Muhaimin Mohamad

Personal information
- Full name: Mohamad Muhaimin bin Mohamad
- Date of birth: 14 November 1991 (age 33)
- Place of birth: Kedah, Malaysia
- Height: 1.76 m (5 ft 9+1⁄2 in)
- Position(s): Goalkeeper

Team information
- Current team: Kedah FA
- Number: 1

Youth career
- Kedah

Senior career*
- Years: Team / Apps / (Gls)
- 2011–2014: Kedah / 0 / (0)
- 2015: Kuala Lumpur / 0 / (0)
- 2016: PKNS / 0 / (0)
- 2016–2017: MOF / 0 / (0)
- 2018–2019: Petaling Jaya City / 19 / (0)
- 2020: Felda United F.C. / 3 / (0)
- 2021–: Negeri Sembilan / 7 / (0)
- 2024–2025: Kelantan Darul Naim / 2 / (0)
- 2025: → Negeri Sembilan (loan) / 2 / (0)
- 2025–: Kedah FA / 0 / (0)

= Muhaimin Mohamad =

Malaysian footballer

Mohamad Muhaimin bin Mohamad (born 14 November 1991) is a Malaysian footballer who plays for Malaysia A1 Semi-Pro League club Kedah FA as a goalkeeper.

== Club career ==
In 2021 he joined the team Negeri Sembilan FC on a free transfer.
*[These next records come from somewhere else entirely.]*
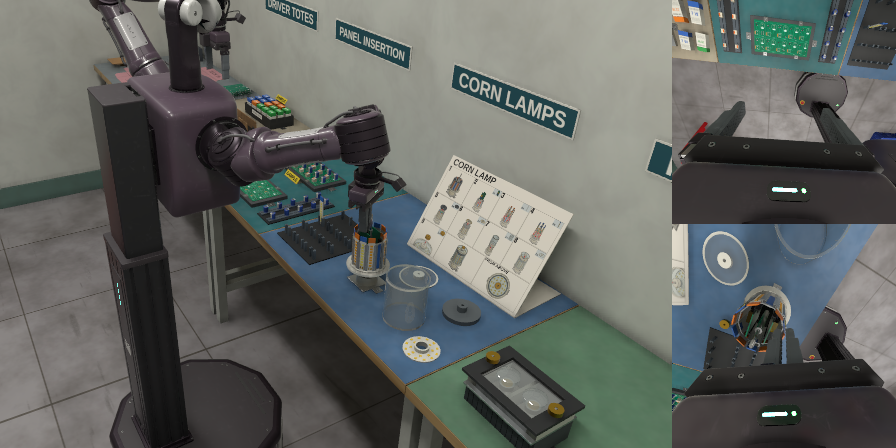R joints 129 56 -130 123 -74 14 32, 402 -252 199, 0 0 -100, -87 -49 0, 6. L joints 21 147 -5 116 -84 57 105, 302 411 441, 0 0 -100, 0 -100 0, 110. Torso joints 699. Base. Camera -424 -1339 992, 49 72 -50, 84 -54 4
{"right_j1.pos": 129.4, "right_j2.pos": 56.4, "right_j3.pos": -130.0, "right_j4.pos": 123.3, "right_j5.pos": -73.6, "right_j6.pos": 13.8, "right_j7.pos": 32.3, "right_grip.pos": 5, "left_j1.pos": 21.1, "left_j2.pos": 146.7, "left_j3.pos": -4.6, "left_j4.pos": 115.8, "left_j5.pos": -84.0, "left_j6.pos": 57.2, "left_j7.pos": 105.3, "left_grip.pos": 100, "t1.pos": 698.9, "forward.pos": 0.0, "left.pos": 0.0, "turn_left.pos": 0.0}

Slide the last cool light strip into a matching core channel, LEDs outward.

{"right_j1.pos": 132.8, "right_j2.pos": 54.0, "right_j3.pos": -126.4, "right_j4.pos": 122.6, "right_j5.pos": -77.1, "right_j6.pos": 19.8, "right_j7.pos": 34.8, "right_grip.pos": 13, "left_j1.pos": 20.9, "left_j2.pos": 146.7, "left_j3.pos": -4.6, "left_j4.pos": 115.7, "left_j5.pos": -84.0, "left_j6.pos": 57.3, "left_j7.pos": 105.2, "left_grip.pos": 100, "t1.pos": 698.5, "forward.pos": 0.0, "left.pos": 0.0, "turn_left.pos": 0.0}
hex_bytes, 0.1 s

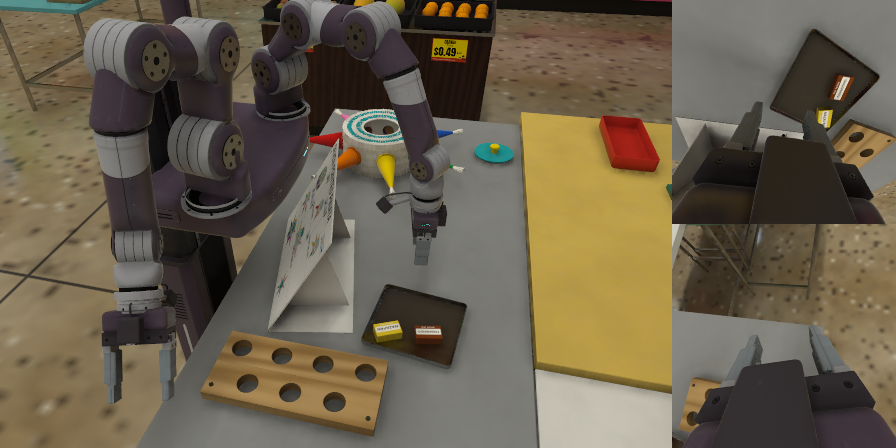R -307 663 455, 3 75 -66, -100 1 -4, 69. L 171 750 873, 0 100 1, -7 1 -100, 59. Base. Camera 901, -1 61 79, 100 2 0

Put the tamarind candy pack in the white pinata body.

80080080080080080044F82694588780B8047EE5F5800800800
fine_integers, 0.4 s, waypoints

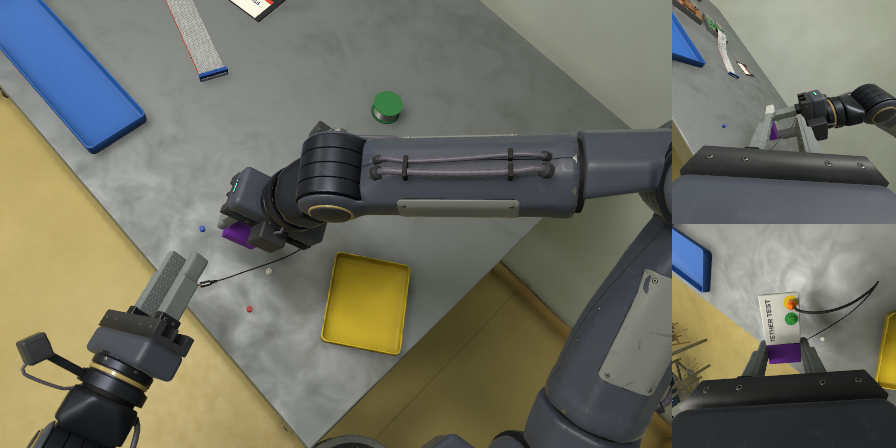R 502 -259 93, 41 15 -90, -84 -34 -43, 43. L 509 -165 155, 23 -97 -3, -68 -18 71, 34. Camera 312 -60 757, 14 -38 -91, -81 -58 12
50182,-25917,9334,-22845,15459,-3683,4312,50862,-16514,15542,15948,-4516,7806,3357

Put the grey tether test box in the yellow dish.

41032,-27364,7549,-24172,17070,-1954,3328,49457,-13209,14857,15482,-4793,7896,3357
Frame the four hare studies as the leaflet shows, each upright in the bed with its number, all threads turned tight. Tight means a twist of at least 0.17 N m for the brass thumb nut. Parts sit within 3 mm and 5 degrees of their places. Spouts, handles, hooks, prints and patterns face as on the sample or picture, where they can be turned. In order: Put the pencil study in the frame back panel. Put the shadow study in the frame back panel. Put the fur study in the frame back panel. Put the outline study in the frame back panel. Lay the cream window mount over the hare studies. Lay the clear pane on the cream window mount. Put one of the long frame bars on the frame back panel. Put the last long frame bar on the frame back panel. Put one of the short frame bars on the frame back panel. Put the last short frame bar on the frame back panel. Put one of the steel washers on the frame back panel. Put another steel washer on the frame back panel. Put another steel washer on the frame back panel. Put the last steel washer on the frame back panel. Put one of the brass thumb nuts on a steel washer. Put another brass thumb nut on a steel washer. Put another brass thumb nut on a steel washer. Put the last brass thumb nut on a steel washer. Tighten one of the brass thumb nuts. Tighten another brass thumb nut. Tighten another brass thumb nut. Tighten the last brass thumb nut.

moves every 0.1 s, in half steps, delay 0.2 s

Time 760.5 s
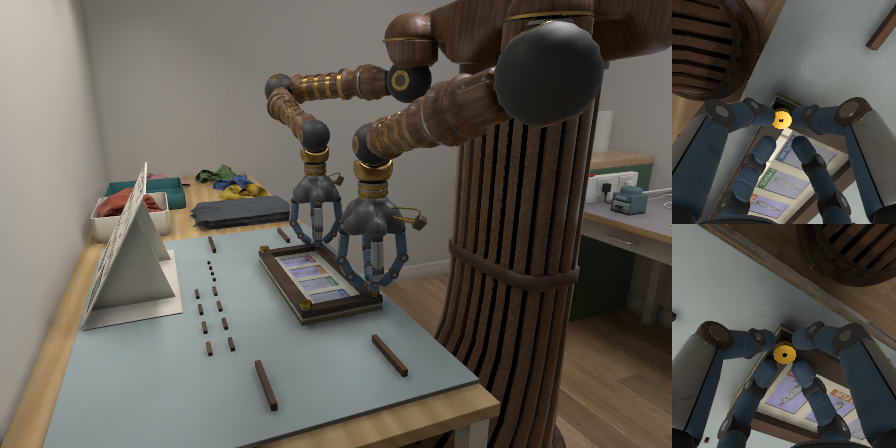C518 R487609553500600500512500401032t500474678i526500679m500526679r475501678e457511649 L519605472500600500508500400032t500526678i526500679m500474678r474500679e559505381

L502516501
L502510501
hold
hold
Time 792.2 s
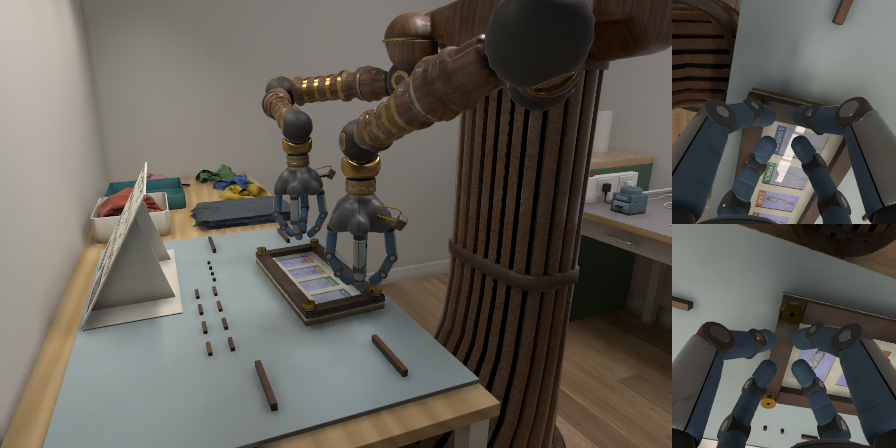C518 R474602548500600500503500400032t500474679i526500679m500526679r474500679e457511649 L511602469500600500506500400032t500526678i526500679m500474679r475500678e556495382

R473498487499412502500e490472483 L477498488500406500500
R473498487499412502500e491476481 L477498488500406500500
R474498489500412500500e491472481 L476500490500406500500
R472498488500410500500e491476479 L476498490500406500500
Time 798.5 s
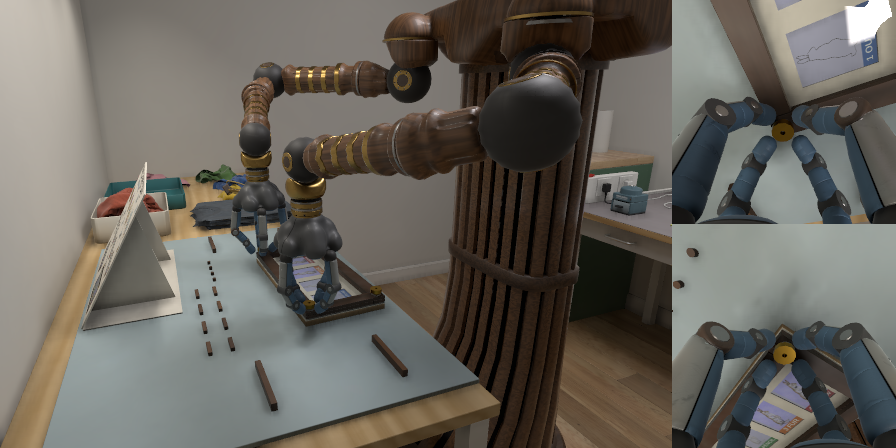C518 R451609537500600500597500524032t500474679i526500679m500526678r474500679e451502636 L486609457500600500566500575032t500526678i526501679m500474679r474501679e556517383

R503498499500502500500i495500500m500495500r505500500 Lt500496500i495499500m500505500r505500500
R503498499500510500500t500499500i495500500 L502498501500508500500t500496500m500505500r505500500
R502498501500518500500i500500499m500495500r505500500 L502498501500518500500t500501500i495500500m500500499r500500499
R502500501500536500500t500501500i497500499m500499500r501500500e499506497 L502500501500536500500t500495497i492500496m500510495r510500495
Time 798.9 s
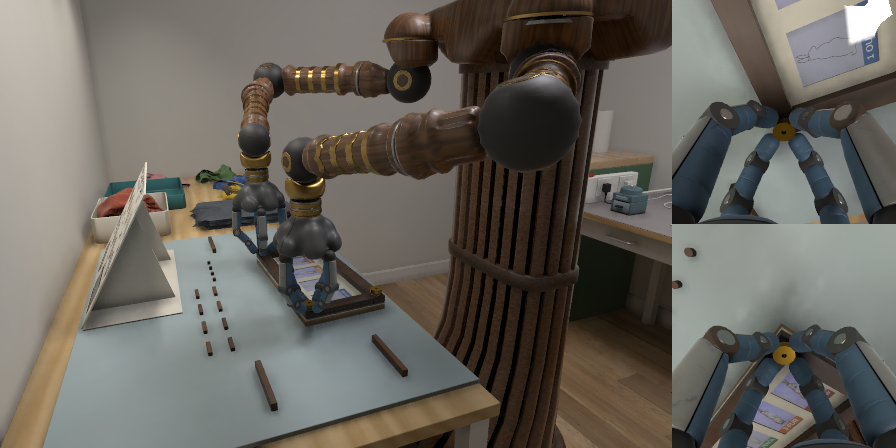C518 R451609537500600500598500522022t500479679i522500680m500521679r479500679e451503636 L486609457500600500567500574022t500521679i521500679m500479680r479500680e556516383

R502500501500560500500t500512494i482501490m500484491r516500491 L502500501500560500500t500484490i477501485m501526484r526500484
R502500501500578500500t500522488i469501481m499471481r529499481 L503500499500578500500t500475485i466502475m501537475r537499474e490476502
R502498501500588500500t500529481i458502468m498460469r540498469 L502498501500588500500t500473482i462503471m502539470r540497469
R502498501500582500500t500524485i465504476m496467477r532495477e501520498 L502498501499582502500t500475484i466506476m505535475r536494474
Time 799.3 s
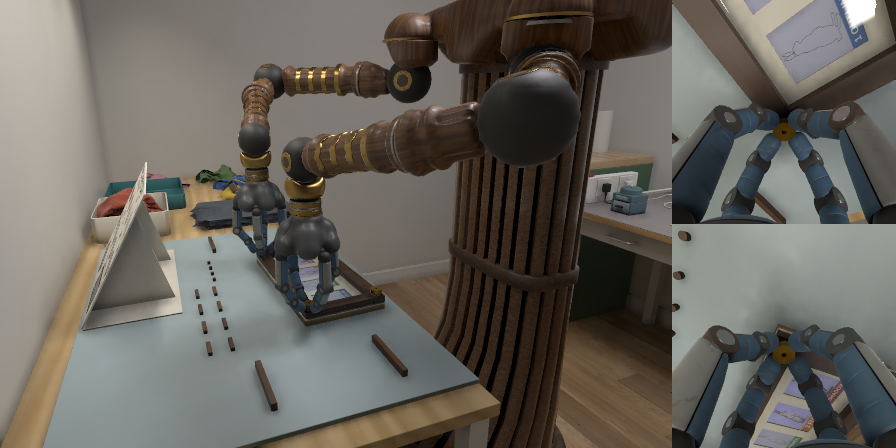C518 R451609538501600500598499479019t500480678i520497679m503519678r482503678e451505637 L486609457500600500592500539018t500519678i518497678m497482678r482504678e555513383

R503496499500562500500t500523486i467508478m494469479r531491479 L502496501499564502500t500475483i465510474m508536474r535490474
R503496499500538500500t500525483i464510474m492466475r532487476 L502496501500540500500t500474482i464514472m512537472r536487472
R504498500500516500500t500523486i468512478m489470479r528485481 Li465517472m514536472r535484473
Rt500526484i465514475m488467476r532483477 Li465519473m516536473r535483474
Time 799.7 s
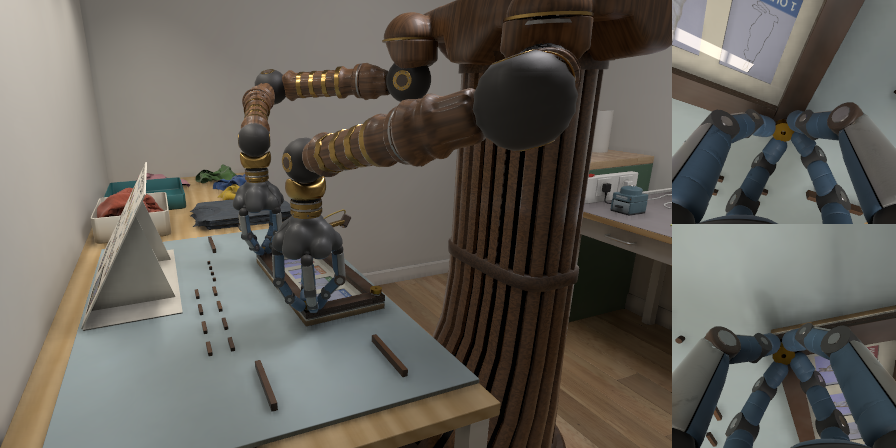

Has been with the team for two years and has become a backup goalkeeper throughout 2022. He has helped the team secure fourth place in the Malaysia Super League in 2022. It is an impressive achievement as the team has just been promoted from the Malaysia Premier League in the previous year and had shocked the other Malaysia Super League teams as Negeri Sembilan FC was considered an underdog team. He has made 5 appearances during his time with Negeri Sembilan FC.